Some researches are supporting my thought. Like https://iopscience.iop.org/article/10.1088/1742-6596/1284/1/012026/pdf. In this paper, the author shows that new feature selection method base on the SHAP values is superior to widely used prediction methods.

This notebook aims to test wether SHAP value used in feature selection is better for this sepcific project.

Project Objective¶

The objective of this project is to develop a customer resiliency score to help rank customers' resilience to some unexpected disaster or an economic downturn. This scoring model will be used on all cunsumer porfolios.
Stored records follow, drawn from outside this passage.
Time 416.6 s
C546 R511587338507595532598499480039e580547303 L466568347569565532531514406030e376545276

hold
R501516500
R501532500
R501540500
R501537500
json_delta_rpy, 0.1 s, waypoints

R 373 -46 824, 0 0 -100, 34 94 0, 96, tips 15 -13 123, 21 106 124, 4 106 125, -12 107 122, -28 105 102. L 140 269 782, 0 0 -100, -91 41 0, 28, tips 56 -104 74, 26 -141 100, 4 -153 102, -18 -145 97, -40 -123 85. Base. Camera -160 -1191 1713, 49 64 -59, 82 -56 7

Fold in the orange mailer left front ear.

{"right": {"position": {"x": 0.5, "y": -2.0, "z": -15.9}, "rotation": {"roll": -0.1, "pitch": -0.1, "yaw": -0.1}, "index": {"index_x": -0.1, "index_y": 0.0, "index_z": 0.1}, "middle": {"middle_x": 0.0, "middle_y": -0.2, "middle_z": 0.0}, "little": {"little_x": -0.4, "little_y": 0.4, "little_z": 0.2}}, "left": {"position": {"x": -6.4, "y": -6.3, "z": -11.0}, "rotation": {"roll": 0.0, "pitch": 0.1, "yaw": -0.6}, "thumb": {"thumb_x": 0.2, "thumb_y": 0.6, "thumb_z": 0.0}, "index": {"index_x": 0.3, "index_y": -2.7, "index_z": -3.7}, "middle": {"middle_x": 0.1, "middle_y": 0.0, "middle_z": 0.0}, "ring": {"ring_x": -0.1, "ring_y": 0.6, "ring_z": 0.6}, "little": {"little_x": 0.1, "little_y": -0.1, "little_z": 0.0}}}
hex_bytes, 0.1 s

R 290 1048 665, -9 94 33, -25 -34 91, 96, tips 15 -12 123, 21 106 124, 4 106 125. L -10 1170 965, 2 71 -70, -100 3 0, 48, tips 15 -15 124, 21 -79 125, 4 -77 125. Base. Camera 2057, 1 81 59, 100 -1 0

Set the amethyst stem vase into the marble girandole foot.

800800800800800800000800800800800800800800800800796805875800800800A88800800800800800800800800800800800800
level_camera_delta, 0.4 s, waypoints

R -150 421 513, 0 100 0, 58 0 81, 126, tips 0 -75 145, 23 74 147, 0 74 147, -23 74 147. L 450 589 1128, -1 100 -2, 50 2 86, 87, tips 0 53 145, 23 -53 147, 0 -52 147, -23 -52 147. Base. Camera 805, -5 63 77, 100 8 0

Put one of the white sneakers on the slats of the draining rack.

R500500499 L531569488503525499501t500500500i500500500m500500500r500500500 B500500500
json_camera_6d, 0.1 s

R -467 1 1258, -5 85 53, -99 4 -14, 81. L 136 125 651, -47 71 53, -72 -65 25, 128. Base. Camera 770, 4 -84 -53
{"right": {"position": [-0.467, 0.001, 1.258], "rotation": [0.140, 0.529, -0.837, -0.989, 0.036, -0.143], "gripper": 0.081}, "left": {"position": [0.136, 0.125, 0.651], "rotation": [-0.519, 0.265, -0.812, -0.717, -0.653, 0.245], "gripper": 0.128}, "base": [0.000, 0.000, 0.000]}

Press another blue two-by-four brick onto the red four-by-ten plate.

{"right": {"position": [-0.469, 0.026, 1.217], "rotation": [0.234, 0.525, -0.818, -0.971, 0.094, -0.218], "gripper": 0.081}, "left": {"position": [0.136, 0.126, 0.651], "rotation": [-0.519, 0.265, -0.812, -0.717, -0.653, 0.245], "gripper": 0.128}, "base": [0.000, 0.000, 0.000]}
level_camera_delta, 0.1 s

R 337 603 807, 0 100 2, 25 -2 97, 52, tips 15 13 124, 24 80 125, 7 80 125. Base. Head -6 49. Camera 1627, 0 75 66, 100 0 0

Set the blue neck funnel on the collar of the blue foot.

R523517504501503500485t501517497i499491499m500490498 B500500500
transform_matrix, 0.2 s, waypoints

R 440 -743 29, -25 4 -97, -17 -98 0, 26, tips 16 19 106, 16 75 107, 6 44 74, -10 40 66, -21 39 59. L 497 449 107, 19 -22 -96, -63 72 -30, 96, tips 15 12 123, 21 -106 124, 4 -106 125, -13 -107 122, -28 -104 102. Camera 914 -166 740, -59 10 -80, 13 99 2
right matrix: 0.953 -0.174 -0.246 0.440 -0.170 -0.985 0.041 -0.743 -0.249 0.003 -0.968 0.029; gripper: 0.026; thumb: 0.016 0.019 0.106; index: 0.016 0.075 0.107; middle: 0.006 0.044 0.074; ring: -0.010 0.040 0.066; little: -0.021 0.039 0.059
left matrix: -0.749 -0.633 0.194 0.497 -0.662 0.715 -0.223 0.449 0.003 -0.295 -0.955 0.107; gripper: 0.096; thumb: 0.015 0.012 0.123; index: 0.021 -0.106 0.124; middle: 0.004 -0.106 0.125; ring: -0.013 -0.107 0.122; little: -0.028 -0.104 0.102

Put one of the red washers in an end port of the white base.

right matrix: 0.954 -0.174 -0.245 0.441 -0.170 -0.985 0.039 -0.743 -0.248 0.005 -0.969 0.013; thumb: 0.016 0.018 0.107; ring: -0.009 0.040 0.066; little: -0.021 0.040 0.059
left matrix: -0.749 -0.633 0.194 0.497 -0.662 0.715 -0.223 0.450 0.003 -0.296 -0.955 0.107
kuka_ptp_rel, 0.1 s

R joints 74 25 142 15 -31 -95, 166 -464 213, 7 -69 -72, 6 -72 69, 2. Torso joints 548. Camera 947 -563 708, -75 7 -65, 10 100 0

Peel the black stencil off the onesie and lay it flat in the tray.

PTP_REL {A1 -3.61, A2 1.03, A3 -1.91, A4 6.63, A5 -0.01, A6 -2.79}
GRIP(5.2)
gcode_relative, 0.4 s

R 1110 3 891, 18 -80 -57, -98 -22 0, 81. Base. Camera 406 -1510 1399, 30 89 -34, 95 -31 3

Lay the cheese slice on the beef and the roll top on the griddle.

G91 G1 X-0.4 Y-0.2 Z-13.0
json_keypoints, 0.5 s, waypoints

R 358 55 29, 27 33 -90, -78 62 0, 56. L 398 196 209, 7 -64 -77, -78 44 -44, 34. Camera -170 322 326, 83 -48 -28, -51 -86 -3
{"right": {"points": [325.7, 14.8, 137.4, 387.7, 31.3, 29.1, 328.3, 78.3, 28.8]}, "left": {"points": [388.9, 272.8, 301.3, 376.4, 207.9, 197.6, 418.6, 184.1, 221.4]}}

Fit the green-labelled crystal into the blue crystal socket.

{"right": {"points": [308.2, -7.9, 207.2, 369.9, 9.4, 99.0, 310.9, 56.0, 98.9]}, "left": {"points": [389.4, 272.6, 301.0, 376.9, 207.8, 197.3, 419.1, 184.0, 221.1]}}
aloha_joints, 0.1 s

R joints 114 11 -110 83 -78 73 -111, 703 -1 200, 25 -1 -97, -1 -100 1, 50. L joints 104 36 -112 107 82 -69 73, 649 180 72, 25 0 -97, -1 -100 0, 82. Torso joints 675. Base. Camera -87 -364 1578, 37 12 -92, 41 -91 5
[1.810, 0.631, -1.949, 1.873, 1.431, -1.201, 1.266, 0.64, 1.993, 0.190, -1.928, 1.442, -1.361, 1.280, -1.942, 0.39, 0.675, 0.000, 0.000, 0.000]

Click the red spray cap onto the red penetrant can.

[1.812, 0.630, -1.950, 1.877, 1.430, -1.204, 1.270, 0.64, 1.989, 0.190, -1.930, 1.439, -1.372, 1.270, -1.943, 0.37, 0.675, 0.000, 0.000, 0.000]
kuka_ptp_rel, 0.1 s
It will predict the likelihood of the customer having a FICO score drop of 40 points or worse in the next six months.

import pandas as pd
from importlib import reload
import numpy as np

pd.set_option('display.max_columns', None)  # or 1000
pd.set_option('display.max_rows', None)  # or 1000
pd.set_option('display.max_colwidth', -1)  # or 
pd.set_option('float_format', '{:f}'.format)
from IPython.display import display, HTML
import warnings
warnings.filterwarnings("ignore")

Input Variables¶

Deposit Data (savings, DDA, other relationship data), 440 variables
Credit Attributes, 887 variables
Demographic data ,103 variables
Income data (internal income, stated income, mortgage income, income repository), 13 variables

df1=pd.read_parquet('../../Data/df_combined.parquet')
dfOOt=pd.read_parquet('../../Data/df_combined_oot_1snap.parquet')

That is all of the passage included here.